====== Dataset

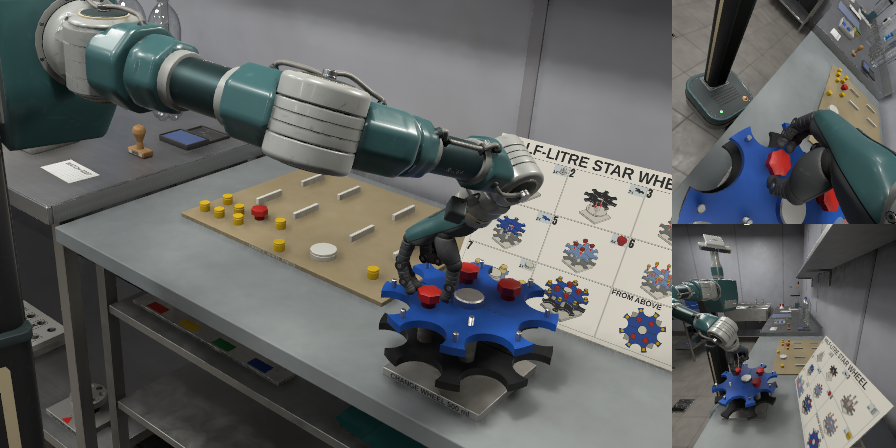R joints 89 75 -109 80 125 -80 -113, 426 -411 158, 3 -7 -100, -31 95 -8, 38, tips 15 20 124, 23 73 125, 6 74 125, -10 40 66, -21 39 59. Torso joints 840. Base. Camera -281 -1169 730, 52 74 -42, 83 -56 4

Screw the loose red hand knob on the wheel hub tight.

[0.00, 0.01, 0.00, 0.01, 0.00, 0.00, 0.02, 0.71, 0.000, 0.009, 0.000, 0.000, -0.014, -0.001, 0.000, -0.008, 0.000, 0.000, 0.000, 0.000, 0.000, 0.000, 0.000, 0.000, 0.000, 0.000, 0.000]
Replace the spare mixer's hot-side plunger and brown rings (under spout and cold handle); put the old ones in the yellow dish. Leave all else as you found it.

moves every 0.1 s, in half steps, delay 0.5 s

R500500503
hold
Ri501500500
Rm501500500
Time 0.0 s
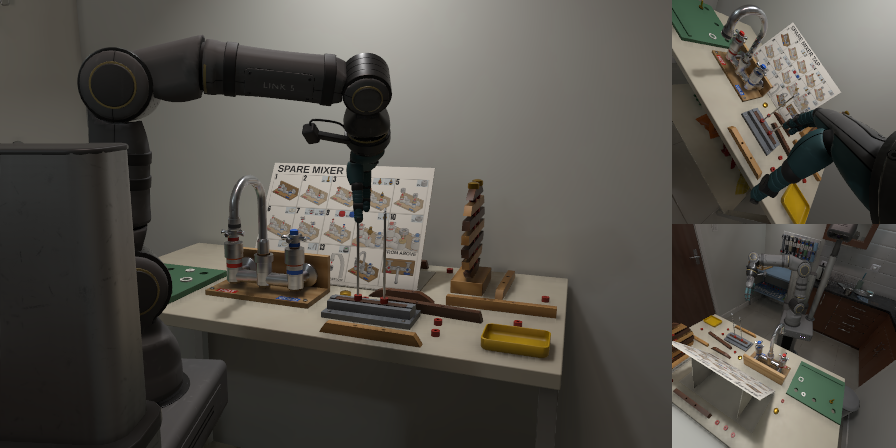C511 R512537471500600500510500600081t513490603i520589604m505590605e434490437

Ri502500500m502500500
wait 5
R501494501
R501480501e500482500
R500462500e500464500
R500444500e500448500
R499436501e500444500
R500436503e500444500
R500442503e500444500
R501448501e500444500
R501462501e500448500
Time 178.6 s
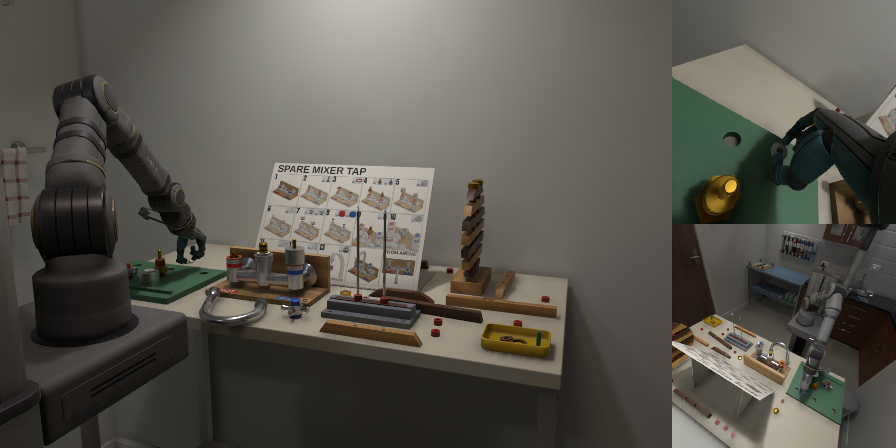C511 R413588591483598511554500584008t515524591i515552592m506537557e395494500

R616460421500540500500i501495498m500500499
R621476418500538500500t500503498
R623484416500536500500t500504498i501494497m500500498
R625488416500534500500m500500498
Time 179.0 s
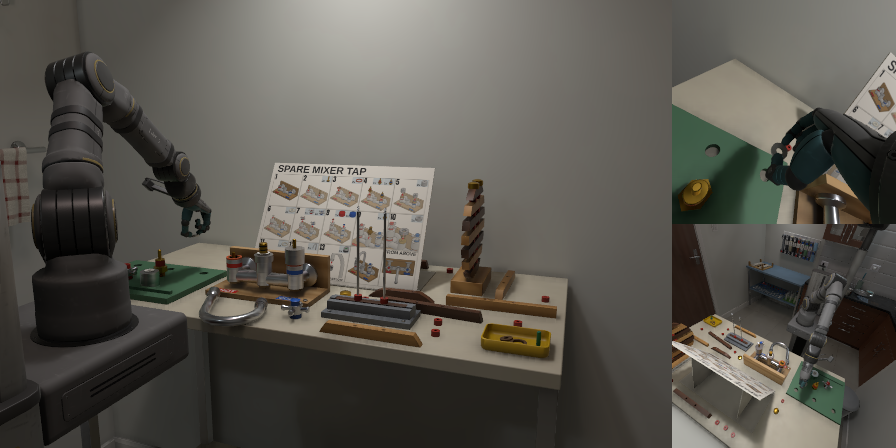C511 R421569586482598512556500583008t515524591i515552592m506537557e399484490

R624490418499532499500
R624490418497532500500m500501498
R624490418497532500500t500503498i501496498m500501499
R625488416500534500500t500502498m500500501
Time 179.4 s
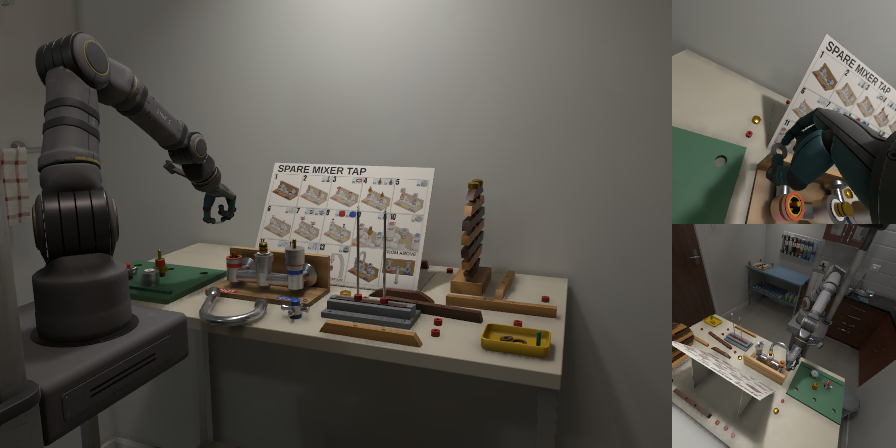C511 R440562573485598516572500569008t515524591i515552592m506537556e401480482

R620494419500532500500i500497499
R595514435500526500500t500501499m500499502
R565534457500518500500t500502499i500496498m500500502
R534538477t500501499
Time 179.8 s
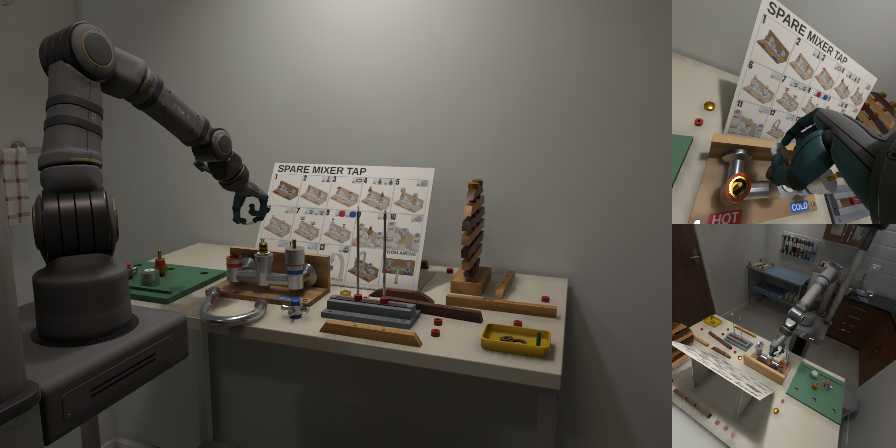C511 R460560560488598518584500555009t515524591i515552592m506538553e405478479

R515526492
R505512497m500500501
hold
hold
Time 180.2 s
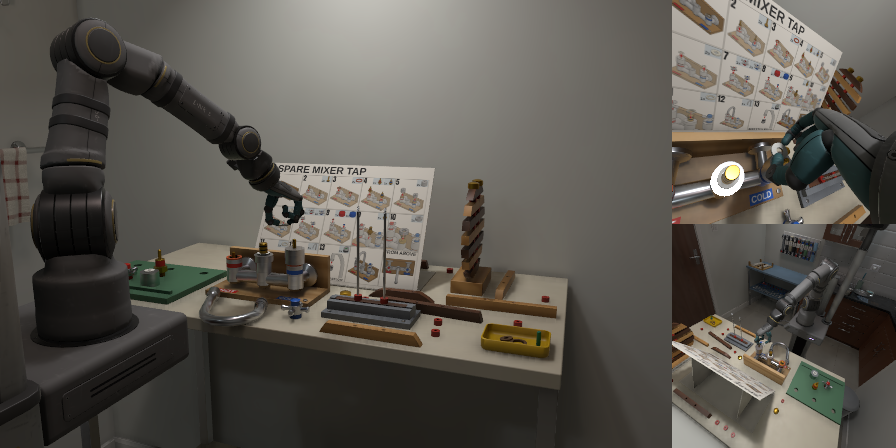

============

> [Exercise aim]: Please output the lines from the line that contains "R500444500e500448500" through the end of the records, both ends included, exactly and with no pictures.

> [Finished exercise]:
R500444500e500448500
R499436501e500444500
R500436503e500444500
R500442503e500444500
R501448501e500444500
R501462501e500448500
Time 178.6 s
C511 R413588591483598511554500584008t515524591i515552592m506537557e395494500

R616460421500540500500i501495498m500500499
R621476418500538500500t500503498
R623484416500536500500t500504498i501494497m500500498
R625488416500534500500m500500498
Time 179.0 s
C511 R421569586482598512556500583008t515524591i515552592m506537557e399484490

R624490418499532499500
R624490418497532500500m500501498
R624490418497532500500t500503498i501496498m500501499
R625488416500534500500t500502498m500500501
Time 179.4 s
C511 R440562573485598516572500569008t515524591i515552592m506537556e401480482

R620494419500532500500i500497499
R595514435500526500500t500501499m500499502
R565534457500518500500t500502499i500496498m500500502
R534538477t500501499
Time 179.8 s
C511 R460560560488598518584500555009t515524591i515552592m506538553e405478479

R515526492
R505512497m500500501
hold
hold
Time 180.2 s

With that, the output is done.